Utpal is home for his Diwali break. Home this time is the women centre without mom as she is back in rehab. Home is where his toys and preferred TV programmes await his return, where the fridge is laden with his favourite goodies and where his pals both big and small look forward to his homecoming.
On his way home, Popples dropped by my home. He sauntered in a huge smile on his face, a twinkle in his eyes. After some hugging and cuddling, he fished out a folder sheet of paper from his pocket and handed it to me. It was a Diwali greeting card, the kind every school child makes: some glitter, a handful of lamps, candles and diyas carefully coloured with crayons, and the customary Happy Diwali in curly letters.
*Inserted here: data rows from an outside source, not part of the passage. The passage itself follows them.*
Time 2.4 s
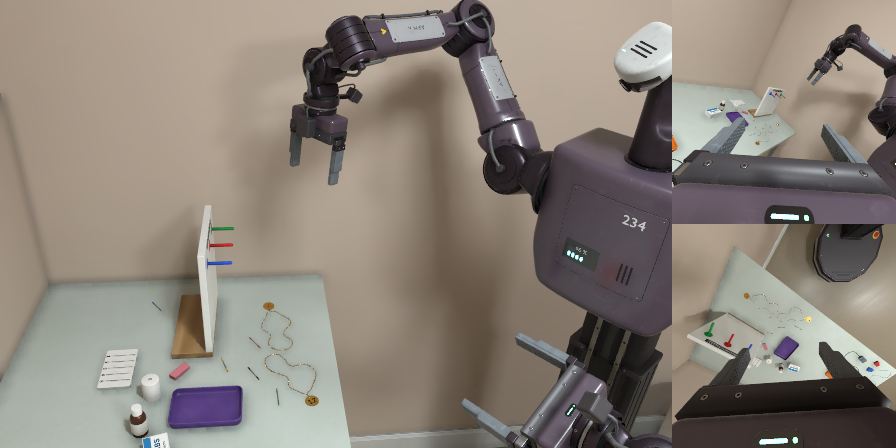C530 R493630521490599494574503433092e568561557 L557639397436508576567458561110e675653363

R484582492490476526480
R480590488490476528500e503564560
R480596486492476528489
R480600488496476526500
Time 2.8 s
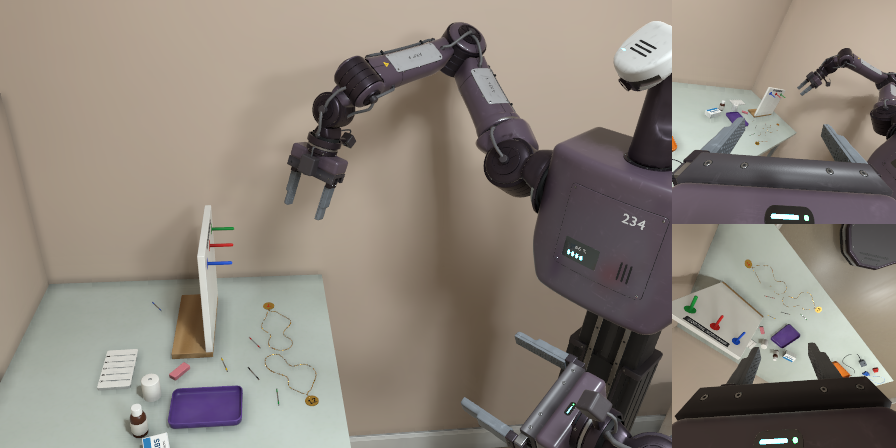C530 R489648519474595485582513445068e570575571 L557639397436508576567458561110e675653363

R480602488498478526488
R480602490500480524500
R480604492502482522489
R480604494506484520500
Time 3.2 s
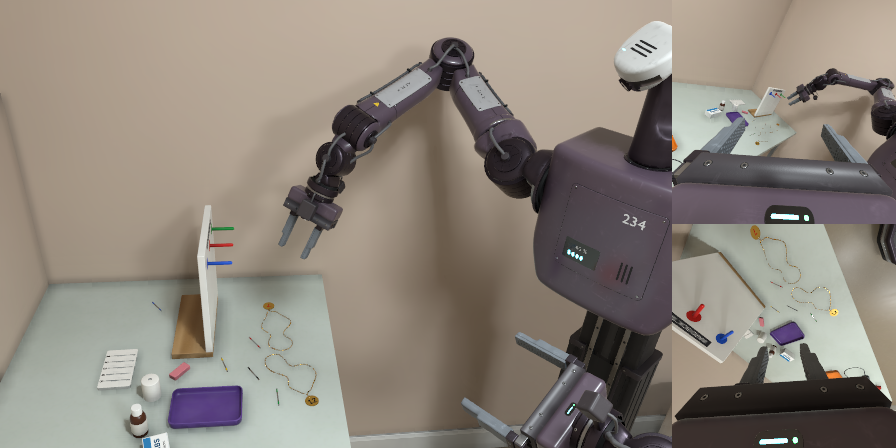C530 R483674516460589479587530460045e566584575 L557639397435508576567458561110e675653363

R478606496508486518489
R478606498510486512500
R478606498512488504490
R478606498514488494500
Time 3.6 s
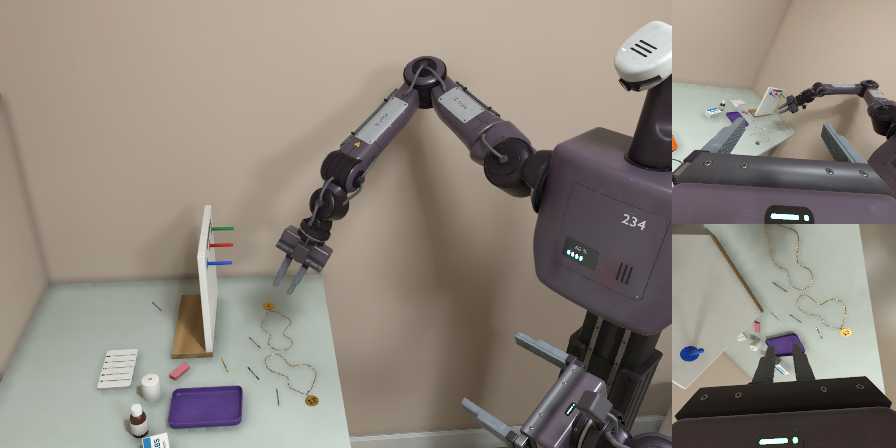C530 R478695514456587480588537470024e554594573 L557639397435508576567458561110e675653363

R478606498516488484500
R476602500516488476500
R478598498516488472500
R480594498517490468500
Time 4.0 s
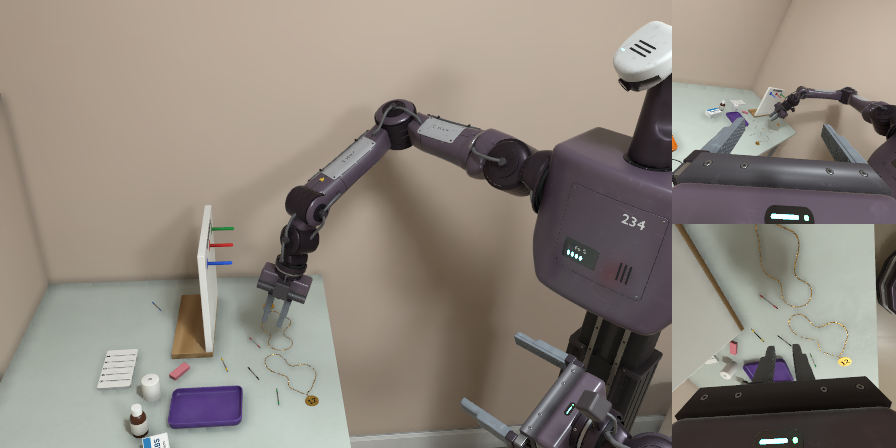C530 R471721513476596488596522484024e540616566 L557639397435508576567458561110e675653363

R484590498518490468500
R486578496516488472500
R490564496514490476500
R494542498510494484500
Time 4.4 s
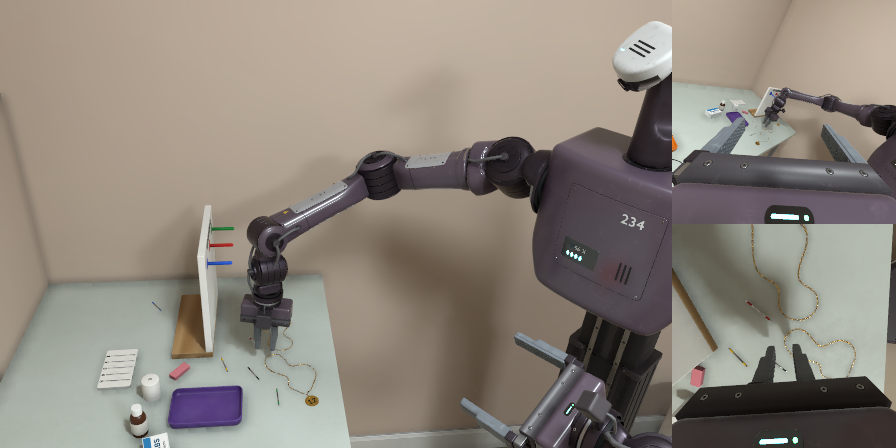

Inside the card was a simple message: Rose is red, sky is blue, Mummy and Daddy I L U.
As I read the words, my hear missed a beat. I looked at him and softly asked him: is this for me? The answer was a simple: yes.
I was moved to tears; my throat choked painfully. I just hugged him tighter unable to utter the words I wanted to. He simply held on to me tight. Then like all little boys he wanted to know what i had got for him and whether there was an orange – his favourite fruit – in the fridge. Needless to say there was. We spend some time chatting and he told me about his maths test that had been held the same morning and in which according to him he had secured 10/10! After a while he wanted to go off to the women centre and watch cartoons.
I sat for a long time, his precious gift in my hands. I wonder whether he understood the meaning of the words he had scrawled, whether he realised that there were things in his life which were different. Did he feel he was missing something is pals had. Or was his still too young and had just made the card without grasping the meaning of the words. Or was it that he felt that it was meant for the people he cared for and hence for his maam’ji! I knew the day would come when real questions would spring in his mind and when answers would have to be found.
My thoughts went back to what I had written in dear Popples: Popples you will have to, one day, write an essay about your family and you will find it very hard to do it because if you do what big people ask you to, then you will be writing a pack of lies, and if you write the truth, your little friends may not quite understand. But I want you to know that if you begin by writing lies then you will have to do so all along, whereas if you say the truth and even if one person sticks by you, you will have won!